壊れたりデザインを変えたい家具をリメイクしてくれる職人が久留米市にいる。
YOAKEは古家具や端材を回収し、新しい家具や雑貨へと甦らせる、リメイクサービスをスタートした。
■福岡県・久留米市の家具ブランドYOAKE
YOAKE(ヨアケ)は、福岡県久留米市蛍川町でスタートした家具工房。
日本の伝統技術を施すことで構造的に長く使える耐久性を持ちながら、添田晨氏が生み出すオリジナルのデザインは、「どこか懐かしさを持ちながらも新しい」。
2020年、隈研吾氏などが審査員を務める「JAPAN WOOD DESIGN AWARD 2020」では、文字を「打つ」ようになった現代社会に対して「書く」文化を見つめ直す意味を込めて創作した「木硯 Mokken」を発表し、優秀賞(林野庁長官賞)を受賞。
一歩距離を置いた場所から、社会と向き合い続けながら家具づくりを行う。
■リメイクの可能性
コロナ禍で「在宅時間」が増え、日常の暮らしを見つめ直す機会が増えた。
YOAKEでもオリジナル家具やオーダーメイドでの家具製作や家のリフォームといった、居住空間全体に関する相談も増えた。
ところが新型コロナウィルスの影響を受け、木材が軒並み値上がりする事態となり、木材の高騰・品薄は「ウッドショック」としてニュースに報じられるほどで、輸入木材価格が半年で通常の1.5倍、それに併せて国産材も急騰。
そのため、値上げせざるを得なかったり、通常の価格や納期では難しくなってきた。
そんな中、たまたまリフォームを依頼している家主の方と話の中で、親世代から住んでいる家屋を解体することに、楽しみな反面少し寂しい気持ちがあることを知る。そこで、解体した床の端材を使って家具を作るのはどうかと提案した所、大変喜んでもらえた。

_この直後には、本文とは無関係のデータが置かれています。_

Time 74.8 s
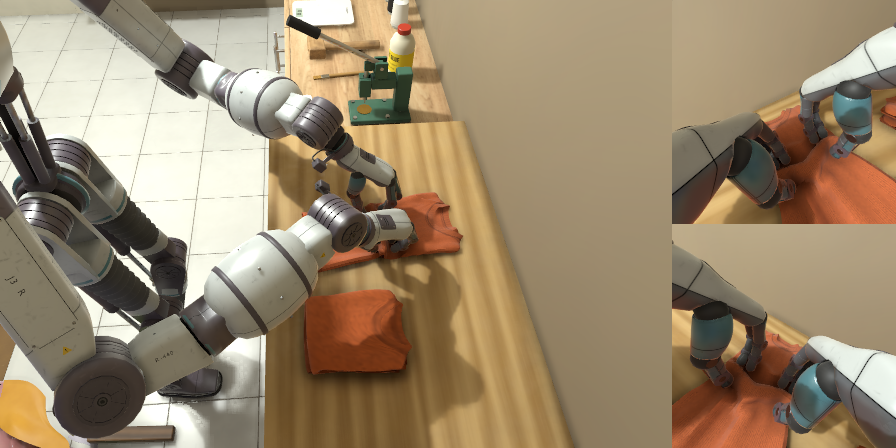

「在宅時間」が増えたことをきっかけに、家具を買い替えてもらえるのは、家具屋にとって喜ばしいことだが、大量の廃棄物が出ては、どこか喜べない気持ちが残る。
「リメイク家具」という選択肢が増えることは、廃棄物の削減やウッドショックに対する経済的な事情をカバーするというだけでなく、思い出を目に見える形で残すという価値を持つ可能性がある。
■リメイク家具サービスの開始
「修理」とは異なり、家具や端材の一部分を活かしながら、足りない部分を新たにデザイン・製作して付け加える過程が生じる「リメイク」。その特殊性ゆえ、高い技術力と、素材を活かす発想力が求められる。
YOAKEは常に幅広い木材を扱っており、多種多様な木の特性を知り尽くしていることからも、リメイクは非常に得意とするところだ。希望する用途・サイズ・イメージ・予算などを綿密にヒアリングし、それをもとに添田氏がデザインを描く。
家具もリメイク内容もすべて異なるため、一点一点やりとりを重ねながら図面を完成させていく工程は、オーダー家具製作に似ているが、すでにある部材を活かしながら依頼者の意向も汲みつつ、いかに美しく機能的に仕上げるかがセンスの見せ所。
「世代を超えて、人生が豊かになる家具ブランドをつくる」という理念を持つYOAKE。大切な家具は、希望に沿うものにリメイクしてくれる職人に任せたい。